Published in The Financial Express on Sunday, 10 January 2016
Cheap fund flow forces local bankers to lower interest
Government authorities allowed 131 private enterprises to draw foreign loans worth US$ 1.88 billion during last calendar year, amid an upturn in the cheaper offshore borrowing, officials said.
Local bankers are feeling the pinch of the growing borrowing that registered a 32.26 per cent rise over the amount approved in the previous year (2014), sources in banking circles said.
The borrowing from external sources is approved by the Board of Investment (BoI). According BoI statistics, about 108 private enterprises got approval for US$1.421-billion loans from external sources in 2014. The amount was $ 1.135 billion in 2013.
With the latest approvals in 2015, the government investment-promotion agency has allowed private firms to borrow about $8.6 billion from foreign sources at interest rates of around 4.0-5.5 per cent in the last seven years.

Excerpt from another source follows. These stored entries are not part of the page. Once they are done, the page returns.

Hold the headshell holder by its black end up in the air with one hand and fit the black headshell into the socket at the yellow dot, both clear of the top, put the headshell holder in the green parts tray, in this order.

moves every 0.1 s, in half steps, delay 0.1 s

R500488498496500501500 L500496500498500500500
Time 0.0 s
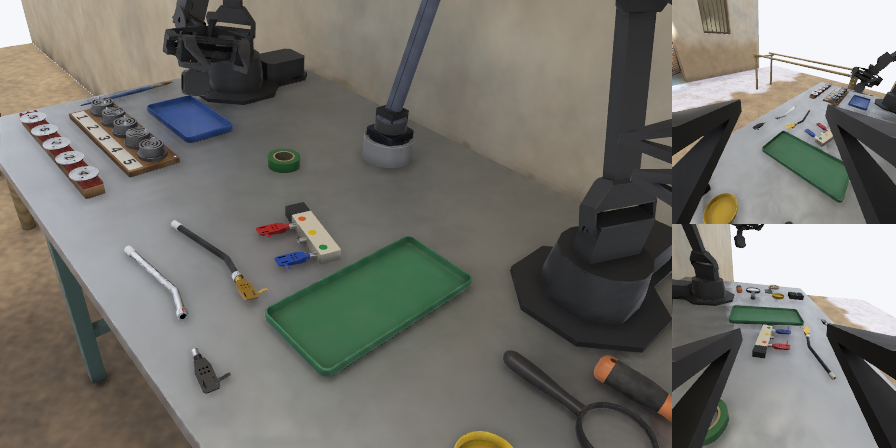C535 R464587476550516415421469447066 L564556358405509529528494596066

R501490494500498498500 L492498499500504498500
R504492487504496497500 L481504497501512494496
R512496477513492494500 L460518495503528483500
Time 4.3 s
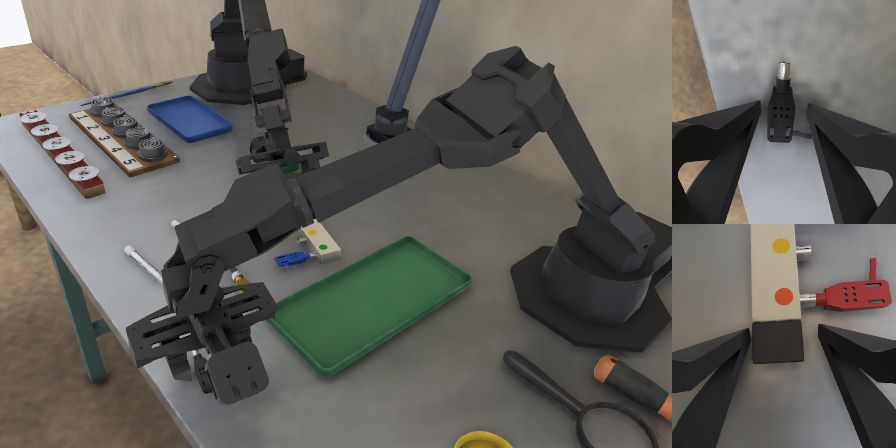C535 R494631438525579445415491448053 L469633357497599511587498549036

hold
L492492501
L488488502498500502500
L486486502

According to sources, the highest amount of offshore borrowings has been approved in case of the telecommunications sector, followed by power, readymade garments and related products. Together the telecommunications and power sectors constituted over 60 per cent of the total approvals.
Although updated statistics of the amount of loans drawn by the private sector from external sources are not available, the amount is much lower than what was approved. Still, the borrowing by the private sector from external sources has been on a gradual increase.
According to Bangladesh Bank statistics, the private-sector entrepreneurs received US$ 1.351 billion in 2014, $843.71 million in 2013 and $ 533.26 million in 2012. They also received $ 387.26 million during the first two quarters of last year (2015).
Experts and economists attributed the increased borrowing from foreign sources mainly to lower interest rates compared to that of domestic sources and non-availability of funds for big projects. Most local banks cannot finance large projects due to their limited capital base.
The entrepreneurs have to pay 3-4.5 per cent more interest in addition to Libor rate. Libor is the average rate of interest of inter-bank transaction among top 15 banks located in London during last one year, which usually remains less than 1.0 per cent. So, the rates of interest a private company has to pay in borrowing from offshore sources are around 5.0-6.0 per cent.
Meanwhile, pressure is building up on domestic commercial banks to bring down their rates if interest which are very high.
Some of the banks have already lowered their interest rates. According to the central bank, average lending rate had declined steadily from a steep 13.73 per cent in January 2013 to 11.35 per cent in October 2015.
The interest rates offered by the banks to depositors also came down to 4.77 per cent in October from 5.06 per cent in January 2015.
“Borrowing from foreign sources at lower interest rates will also help in bringing down the banks’ interest rates further as the competition will increase and that will result in higher efficiency,” said CPD’s additional Research Director Dr Khondaker Golam Moazzem.
He, however, said the government should be careful about proper utilisation of the foreign loans.
According to experts, firms which have availed this new channel could reduce their financial expenses, since interest rates charged by foreign lenders are 6-7 per cent lower than by domestic lenders.
Additionally, this new channel is a promising option for projects which require big investments.
“But these benefits come with several risks which need to be carefully evaluated so that appropriate mitigating strategies can be implemented in a timely manner,” said the economist.
However, firms which earn in Taka (non-exporters) may face some currency risk if the Taka depreciates. Depreciation will create additional costs in local currency terms in repayment of the foreign loans.
Some of the experts, however, ruled out any currency mismatch since the size of total borrowings of the private sector from external sources is still small relative to country’s foreign-exchange reserves.
But, they said, government has to remain vigilant to foresee any formidable pressure on the foreign-exchange reserves before it is too late to avoid.
A study conducted by Bangladesh Bank (BB) in 2014 showed that the highest receiver of foreign-currency loans was the telecommunications sector, which is dominated by multinationals.
Despite not being export-oriented, this sector faces lower risks since most companies are part of international parent organisations.
But the power sector, which is the second-highest recipient (18 per cent of total approved foreign loans), is mostly domestically owned and is not export-oriented either.
Until 2008, the local businesses, bar some special cases, had not been allowed to borrow from foreign sources that offer loans at lower lending rates than those charged by the domestic banks and other financial institutions.
After substantial improvement in the foreign-exchange-reserve position, the government decided to allow such borrowing in the year 2008 only for the import of capital goods for new projects and modernisation, and other sectors defined in the country’s industrial policy.
Due to a robust reserve position, outside lenders and others started making available a considerable volume of funds to Bangladeshi entrepreneurs. The Board of Investment processes the applications for such loans. A high-level committee, led by the central bank governor, gives the go for offshore borrowing.